I have a unique routing situation with my active crossover 3-way speakers + 2 subs and getting it to my 8ch Okto on Mac which I finally figured out. I'm still using the beta version that I was given for testing so this might not be necessary in the final release software. It should work for any multi channel DAC.
I created a 4 channel device in Rogue Amoeba's Loopback software and directed output channels 1&2 to Blackhole, 3&4 go directly to 7&8 input channels on the Okto. As an alternative you could use another 2ch instance of Loopback (paid) or use the (free) 2&16ch versions of Blackhole.
Which is routed into Dirac:
And then into
@mitchco's brilliant Hang Loose Convolver app where the XO separates the signal into woofer, mid and tweeter drivers. Dirac sends the sub content to channels 7&8 as shown in the first picture. Since Dirac is handling the XO between subs and woofers my filter set now only requires HP/LP filters between woofer/mid and mid/tweet. HLC will allow you to add more channels if you want for you crazy 7.4.4 people who listen to stereo content.

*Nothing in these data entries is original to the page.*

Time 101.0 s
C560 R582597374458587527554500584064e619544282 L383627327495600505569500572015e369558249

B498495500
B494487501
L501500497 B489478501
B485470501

This allows me to create individual speaker driver corrections from near field measurements, then box + crossover points/slopes/phase and implement them via impulse .wav FIR filters before any measurement/correction for the speakers in pair or in the room is even considered via Dirac or any of the other DSP/DRC options out there. I'm using REW/MMM to measure and make corrections for those 6 driver then room measurements + rePhase to implement XO first to experiment with and I can instantly force my old sub/woofer driver XO with corrections to compare what Dirac is doing:
Seems to be working great. Previously attempts at sending the signal directly to the Okto from DLBC resulted in a undefeatable 7.1 configuration in Audio Midi Setup where my second sub would get a full range center channel sweep. This is a VERY unique audio routing scheme but maybe it'll help someone else out there so here it is. My theory is to give Dirac something approaching good to begin with and let it try to do some multi sub magic up to about 400Hz.
EDIT: for clarity, extra info and forgot to mention this allows for use of hardware volume control on the Okto and it's remote or using software/app. This is for system-wide audio processing or relegated to individual apps. I had come up with other solutions but this method uses the knob - long live the knob!